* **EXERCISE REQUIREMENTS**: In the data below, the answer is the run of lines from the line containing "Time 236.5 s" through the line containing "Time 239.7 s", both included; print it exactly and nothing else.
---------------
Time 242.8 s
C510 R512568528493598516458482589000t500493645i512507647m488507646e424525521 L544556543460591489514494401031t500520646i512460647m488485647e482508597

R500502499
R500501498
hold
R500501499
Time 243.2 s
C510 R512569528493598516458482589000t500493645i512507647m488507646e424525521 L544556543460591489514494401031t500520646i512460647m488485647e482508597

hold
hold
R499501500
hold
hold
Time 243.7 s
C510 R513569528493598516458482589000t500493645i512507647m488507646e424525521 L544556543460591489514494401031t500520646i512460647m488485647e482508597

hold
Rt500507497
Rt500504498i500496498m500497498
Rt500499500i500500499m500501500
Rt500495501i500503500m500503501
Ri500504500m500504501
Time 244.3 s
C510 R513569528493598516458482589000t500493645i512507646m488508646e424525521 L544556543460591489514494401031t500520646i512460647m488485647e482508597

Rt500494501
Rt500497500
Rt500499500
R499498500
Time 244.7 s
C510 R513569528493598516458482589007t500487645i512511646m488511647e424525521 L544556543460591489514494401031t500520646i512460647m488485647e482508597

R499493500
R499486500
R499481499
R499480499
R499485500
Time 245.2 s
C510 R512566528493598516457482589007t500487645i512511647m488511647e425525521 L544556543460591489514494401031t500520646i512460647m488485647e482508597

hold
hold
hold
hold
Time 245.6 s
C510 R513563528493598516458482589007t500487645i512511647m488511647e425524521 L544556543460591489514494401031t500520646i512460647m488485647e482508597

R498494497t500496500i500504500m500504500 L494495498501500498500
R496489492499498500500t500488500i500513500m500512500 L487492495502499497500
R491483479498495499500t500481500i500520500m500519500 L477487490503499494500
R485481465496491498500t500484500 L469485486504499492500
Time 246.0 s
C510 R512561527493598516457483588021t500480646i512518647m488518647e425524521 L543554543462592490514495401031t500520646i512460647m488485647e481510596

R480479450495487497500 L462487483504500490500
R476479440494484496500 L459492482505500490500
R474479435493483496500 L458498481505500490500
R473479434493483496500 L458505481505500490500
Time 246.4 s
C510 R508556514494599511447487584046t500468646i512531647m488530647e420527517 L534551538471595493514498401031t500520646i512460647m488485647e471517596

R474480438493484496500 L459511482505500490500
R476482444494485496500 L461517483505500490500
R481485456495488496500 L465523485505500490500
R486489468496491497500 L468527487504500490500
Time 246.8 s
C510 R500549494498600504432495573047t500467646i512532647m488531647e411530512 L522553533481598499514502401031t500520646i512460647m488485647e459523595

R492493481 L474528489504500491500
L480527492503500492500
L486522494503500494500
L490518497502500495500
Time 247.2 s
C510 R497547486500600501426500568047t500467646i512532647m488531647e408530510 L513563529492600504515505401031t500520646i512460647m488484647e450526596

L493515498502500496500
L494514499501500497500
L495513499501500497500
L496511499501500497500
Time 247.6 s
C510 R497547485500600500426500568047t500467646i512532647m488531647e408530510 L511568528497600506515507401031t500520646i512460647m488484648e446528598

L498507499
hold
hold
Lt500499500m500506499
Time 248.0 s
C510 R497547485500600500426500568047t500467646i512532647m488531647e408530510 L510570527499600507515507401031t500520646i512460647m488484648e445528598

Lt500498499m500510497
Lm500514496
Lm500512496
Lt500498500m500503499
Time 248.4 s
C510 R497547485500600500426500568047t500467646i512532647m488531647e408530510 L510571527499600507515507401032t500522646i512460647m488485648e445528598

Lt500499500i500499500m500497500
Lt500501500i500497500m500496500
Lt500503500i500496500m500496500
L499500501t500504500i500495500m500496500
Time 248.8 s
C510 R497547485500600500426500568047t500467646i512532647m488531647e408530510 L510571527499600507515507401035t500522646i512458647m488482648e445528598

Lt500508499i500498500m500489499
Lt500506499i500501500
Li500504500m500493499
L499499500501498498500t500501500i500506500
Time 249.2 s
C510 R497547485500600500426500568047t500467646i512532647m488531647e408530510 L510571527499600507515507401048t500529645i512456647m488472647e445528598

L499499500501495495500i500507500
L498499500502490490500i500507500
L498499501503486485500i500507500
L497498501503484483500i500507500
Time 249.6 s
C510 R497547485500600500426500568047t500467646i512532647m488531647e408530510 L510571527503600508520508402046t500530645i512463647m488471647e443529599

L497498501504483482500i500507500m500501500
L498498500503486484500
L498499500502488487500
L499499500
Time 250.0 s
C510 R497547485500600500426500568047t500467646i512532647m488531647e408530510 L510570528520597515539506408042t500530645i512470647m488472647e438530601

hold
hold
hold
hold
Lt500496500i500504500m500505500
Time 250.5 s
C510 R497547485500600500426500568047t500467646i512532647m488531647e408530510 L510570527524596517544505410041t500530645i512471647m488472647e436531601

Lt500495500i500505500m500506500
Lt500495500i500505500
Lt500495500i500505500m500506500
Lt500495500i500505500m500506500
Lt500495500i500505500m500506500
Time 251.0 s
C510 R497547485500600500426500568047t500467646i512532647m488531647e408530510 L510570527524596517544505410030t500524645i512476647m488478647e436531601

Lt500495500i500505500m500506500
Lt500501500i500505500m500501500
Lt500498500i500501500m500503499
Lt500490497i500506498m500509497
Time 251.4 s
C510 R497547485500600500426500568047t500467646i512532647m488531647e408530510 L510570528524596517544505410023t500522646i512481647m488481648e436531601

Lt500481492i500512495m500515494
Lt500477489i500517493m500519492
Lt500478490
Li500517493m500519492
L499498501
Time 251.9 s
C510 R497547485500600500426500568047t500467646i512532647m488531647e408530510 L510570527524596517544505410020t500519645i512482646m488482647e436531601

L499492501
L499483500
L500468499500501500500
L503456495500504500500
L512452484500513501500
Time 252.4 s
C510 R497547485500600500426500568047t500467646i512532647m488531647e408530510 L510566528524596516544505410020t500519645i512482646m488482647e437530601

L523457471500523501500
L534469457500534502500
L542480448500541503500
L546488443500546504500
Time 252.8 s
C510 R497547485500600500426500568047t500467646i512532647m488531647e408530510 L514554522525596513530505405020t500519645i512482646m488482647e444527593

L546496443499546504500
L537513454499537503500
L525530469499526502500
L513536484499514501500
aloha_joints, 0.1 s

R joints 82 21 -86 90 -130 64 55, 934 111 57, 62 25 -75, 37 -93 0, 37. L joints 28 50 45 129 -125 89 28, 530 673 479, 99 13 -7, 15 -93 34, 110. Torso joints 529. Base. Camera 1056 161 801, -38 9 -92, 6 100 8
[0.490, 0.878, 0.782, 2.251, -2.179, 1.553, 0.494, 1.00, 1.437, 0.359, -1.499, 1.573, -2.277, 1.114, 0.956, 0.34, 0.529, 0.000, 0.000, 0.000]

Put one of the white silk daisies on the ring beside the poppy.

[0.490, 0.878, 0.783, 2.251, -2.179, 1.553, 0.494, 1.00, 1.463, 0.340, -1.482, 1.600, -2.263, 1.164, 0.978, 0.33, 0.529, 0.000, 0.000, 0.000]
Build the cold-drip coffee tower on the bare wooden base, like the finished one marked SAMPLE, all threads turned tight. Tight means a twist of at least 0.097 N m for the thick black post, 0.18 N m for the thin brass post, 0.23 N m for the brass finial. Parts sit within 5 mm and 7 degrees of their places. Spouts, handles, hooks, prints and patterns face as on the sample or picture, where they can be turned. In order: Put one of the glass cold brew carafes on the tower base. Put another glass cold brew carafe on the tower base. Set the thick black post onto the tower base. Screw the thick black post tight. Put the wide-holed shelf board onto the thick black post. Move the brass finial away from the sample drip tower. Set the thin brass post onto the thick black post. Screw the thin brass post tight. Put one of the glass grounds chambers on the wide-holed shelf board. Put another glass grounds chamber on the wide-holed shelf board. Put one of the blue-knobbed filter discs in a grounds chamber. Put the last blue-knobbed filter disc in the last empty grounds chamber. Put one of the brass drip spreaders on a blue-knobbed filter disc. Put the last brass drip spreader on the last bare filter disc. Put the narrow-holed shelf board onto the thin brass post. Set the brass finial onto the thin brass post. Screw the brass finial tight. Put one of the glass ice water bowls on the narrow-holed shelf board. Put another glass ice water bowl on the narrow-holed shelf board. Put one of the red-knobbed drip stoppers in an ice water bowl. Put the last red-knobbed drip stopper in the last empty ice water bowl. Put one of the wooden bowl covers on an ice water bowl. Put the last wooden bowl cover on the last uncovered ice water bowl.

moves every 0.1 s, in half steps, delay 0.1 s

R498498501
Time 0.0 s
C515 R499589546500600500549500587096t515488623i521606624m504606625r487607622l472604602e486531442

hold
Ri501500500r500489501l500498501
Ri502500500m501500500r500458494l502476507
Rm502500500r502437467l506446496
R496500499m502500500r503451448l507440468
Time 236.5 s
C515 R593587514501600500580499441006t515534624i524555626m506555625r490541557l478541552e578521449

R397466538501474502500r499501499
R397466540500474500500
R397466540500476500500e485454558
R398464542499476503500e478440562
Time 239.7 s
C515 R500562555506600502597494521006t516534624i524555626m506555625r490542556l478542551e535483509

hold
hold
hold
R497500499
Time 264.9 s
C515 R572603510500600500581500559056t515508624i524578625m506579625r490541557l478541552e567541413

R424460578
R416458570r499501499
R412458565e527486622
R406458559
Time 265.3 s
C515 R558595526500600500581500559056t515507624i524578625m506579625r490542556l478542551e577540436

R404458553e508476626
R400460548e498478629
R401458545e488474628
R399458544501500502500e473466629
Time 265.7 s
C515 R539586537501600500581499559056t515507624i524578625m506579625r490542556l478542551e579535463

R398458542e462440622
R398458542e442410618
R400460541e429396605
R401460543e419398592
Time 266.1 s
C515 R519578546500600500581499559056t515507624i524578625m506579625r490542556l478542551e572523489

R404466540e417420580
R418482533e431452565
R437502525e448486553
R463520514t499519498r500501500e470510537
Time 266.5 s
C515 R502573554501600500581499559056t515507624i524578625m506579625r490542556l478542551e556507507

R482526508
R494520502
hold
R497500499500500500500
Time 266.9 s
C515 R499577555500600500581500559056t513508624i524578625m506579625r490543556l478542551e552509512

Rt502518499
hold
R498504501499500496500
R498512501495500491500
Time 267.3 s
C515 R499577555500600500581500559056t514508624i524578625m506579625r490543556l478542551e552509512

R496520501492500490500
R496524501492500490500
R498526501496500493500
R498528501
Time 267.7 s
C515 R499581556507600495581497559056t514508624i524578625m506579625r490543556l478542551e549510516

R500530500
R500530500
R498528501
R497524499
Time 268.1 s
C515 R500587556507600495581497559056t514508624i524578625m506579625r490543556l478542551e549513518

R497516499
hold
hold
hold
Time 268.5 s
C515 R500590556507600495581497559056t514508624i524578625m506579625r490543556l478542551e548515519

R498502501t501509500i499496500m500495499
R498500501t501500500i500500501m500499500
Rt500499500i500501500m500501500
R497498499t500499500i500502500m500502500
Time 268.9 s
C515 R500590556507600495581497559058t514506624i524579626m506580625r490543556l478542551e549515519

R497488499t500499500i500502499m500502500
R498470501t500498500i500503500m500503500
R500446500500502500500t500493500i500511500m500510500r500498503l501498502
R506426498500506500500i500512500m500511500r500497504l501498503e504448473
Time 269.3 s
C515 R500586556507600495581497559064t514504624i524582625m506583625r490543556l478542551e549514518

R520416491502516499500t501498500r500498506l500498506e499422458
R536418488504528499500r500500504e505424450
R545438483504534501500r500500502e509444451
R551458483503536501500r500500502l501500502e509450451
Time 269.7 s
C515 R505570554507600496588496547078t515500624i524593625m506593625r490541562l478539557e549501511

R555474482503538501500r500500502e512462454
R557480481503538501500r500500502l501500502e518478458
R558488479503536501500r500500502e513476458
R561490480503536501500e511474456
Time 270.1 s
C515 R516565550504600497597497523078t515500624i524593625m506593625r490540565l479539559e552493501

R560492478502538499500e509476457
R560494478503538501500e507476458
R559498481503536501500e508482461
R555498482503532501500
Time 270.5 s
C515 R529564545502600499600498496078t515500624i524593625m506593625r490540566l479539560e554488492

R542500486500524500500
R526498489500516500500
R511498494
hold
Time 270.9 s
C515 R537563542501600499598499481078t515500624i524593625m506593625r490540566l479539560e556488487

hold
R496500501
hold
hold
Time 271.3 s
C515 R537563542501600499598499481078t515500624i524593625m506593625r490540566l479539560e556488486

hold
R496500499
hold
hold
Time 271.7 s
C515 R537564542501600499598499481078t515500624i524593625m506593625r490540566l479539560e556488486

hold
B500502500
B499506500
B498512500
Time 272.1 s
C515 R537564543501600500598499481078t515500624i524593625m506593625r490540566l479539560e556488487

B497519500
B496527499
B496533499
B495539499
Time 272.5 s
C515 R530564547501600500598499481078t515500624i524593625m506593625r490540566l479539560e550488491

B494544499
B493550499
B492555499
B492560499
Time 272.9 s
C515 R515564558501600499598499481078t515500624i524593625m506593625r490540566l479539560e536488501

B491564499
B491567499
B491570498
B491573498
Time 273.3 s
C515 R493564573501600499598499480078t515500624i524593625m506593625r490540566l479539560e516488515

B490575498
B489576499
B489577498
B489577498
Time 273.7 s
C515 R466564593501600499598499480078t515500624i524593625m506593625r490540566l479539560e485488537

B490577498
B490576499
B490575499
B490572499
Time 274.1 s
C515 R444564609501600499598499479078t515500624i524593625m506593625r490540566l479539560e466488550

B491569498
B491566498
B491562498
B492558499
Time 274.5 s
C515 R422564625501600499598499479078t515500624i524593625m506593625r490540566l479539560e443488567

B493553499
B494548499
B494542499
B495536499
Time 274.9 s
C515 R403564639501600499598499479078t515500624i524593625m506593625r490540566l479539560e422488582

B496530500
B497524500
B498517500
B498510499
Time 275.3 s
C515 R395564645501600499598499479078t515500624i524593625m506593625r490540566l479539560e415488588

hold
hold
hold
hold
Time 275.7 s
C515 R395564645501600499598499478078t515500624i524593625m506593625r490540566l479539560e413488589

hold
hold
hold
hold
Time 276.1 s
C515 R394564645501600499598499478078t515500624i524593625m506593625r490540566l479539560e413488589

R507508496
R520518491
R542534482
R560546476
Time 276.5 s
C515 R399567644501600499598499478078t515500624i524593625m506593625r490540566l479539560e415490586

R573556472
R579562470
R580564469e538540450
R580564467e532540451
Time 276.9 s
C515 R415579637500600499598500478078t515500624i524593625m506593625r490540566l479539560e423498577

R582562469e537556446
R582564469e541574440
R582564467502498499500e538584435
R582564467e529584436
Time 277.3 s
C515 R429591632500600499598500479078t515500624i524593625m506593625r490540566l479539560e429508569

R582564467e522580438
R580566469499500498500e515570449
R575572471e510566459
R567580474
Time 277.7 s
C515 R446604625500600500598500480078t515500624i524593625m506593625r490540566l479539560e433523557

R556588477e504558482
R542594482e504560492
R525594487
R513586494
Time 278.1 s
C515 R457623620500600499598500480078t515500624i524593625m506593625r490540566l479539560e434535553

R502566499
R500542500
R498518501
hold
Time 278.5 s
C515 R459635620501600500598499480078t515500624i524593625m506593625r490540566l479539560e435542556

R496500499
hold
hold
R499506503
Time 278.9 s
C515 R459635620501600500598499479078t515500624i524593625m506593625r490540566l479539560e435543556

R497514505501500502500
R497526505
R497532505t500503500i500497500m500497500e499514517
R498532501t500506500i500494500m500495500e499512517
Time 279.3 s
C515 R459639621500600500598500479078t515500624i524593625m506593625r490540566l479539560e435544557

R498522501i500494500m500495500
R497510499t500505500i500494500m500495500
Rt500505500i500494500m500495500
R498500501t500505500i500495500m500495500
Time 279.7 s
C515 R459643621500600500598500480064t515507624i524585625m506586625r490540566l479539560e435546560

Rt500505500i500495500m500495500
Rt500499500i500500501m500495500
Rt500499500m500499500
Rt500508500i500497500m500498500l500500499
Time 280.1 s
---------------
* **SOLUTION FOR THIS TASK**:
Time 236.5 s
C515 R593587514501600500580499441006t515534624i524555626m506555625r490541557l478541552e578521449

R397466538501474502500r499501499
R397466540500474500500
R397466540500476500500e485454558
R398464542499476503500e478440562
Time 239.7 s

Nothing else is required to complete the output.